Driving after my surgery


The time taken before someone can return to driving after shoulder surgery will depend on the type of procedure undertaken, the length of immobilisation (if required) and the recovery of active movements. To be able to drive safely you should be capable of actively moving your shoulder without assistance and without damaging the surgical repair. You should be able to react normally to avoid causing injury to yourself or others due to lack of control.

• It is a requirement that, unless specific dispensation has been granted by the DVLA, a driver uses both arms to control the steering wheel. To achieve this, the driver requires to have sufficient strength and mobility in their shoulder.
• It is the responsibility of the driver to ensure that they are in control of the vehicle at all times. They should be able to demonstrate this if stopped by the police.
• Drivers should check with their physiotherapist, surgeon and vehicle insurance policy before returning to drive after surgery.

• Drivers must not drive under the influence of narcotic medications or within a minimum of 24 hours after an anaesthetic.

Wound care

A plaster will be placed over the site of the injection. Please keep this clean and dry for 48 hours, after which you may remove the plaster and shower.

We close all wounds with dissolving stitches and the knots are all buried under the skin, so no stitches need to be removed.

The shoulder surgery wounds are generally very small and heal in a cosmetically pleasing way. Over the wounds are placed paper stitches: Steri-strips to de-tension the wound and then splash proof dressings over them.
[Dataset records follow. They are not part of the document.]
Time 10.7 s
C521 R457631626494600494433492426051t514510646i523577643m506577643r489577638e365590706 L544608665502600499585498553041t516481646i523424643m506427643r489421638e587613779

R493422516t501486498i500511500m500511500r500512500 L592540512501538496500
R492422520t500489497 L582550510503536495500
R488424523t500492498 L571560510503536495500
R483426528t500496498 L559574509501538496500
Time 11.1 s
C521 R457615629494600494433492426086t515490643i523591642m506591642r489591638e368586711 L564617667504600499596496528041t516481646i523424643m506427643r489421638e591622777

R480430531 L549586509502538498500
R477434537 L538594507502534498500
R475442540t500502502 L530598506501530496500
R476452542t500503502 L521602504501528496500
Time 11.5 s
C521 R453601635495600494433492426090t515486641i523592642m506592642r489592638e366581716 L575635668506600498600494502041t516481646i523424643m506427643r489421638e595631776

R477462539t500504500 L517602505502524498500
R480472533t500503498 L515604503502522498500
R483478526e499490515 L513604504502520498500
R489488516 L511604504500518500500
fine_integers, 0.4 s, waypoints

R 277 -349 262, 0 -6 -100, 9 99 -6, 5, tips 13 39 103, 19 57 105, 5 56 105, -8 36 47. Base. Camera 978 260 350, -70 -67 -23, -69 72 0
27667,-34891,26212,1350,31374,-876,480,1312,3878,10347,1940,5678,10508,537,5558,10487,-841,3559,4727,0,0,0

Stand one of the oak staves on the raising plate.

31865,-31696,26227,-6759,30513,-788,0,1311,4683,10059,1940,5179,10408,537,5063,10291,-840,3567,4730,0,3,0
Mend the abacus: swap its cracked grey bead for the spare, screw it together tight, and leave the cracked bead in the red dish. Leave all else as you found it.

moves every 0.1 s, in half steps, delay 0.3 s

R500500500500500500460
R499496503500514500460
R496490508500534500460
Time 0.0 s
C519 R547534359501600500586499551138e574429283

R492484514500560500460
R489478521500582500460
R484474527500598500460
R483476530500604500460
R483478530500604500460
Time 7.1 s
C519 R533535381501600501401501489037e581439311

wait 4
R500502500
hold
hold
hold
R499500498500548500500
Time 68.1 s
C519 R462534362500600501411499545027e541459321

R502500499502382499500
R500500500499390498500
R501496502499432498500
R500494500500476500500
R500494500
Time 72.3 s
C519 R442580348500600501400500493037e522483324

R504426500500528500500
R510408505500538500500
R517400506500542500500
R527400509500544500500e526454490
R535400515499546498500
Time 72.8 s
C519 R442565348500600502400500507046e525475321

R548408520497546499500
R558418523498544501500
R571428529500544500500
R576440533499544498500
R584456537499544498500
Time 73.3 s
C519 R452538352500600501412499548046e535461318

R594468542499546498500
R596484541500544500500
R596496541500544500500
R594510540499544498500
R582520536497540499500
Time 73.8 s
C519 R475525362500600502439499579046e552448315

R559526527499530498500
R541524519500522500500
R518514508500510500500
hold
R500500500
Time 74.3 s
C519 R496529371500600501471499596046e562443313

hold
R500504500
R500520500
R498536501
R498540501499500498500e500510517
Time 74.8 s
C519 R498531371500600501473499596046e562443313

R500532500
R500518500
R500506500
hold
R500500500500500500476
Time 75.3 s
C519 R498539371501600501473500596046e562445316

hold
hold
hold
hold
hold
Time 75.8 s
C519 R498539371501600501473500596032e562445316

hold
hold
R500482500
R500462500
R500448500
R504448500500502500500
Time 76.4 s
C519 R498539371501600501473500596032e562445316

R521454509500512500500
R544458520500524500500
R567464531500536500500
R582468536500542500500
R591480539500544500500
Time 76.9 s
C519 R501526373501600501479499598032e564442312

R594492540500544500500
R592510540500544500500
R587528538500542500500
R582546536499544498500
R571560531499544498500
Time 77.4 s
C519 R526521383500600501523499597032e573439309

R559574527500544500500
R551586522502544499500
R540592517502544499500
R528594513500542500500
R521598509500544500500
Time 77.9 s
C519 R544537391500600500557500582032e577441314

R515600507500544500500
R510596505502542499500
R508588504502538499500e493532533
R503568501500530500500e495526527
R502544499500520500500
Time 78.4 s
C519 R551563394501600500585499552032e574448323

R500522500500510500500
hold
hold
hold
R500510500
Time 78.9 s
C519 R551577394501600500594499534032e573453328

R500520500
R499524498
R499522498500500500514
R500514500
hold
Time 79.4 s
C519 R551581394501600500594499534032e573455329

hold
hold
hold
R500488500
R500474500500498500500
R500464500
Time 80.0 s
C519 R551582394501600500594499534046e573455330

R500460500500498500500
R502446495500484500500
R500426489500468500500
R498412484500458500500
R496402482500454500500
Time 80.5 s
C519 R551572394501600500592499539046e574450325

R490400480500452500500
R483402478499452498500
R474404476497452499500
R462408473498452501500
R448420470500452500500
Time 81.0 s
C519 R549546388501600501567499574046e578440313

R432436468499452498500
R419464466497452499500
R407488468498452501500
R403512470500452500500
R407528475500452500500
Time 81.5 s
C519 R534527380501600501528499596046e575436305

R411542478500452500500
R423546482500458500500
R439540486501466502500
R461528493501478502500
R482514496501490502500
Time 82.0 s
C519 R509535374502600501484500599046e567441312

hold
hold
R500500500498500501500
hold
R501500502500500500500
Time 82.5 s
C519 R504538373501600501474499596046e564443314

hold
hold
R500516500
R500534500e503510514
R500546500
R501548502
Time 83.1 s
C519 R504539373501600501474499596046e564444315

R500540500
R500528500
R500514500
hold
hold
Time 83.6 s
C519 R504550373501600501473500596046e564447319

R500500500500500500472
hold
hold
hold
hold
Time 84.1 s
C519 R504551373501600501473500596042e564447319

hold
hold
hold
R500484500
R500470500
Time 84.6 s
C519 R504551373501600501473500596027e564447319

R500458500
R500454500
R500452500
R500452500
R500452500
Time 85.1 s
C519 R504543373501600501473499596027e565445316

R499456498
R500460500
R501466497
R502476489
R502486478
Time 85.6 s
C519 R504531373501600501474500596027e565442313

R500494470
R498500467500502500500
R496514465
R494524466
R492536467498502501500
It is important to note that we say splash proof not water proof.

Usually, you can have a shower at 3 days post-surgery leaving the dressings intact, and trying not to get them wet.

At ten days the wounds should all be healed; the plasters may come off and you may shower normally again (within the parameters of the allowed shoulder movement from your rehab protocol). It is often best to leave the steri-strips on until they fall off naturally or until you come for a review in clinic.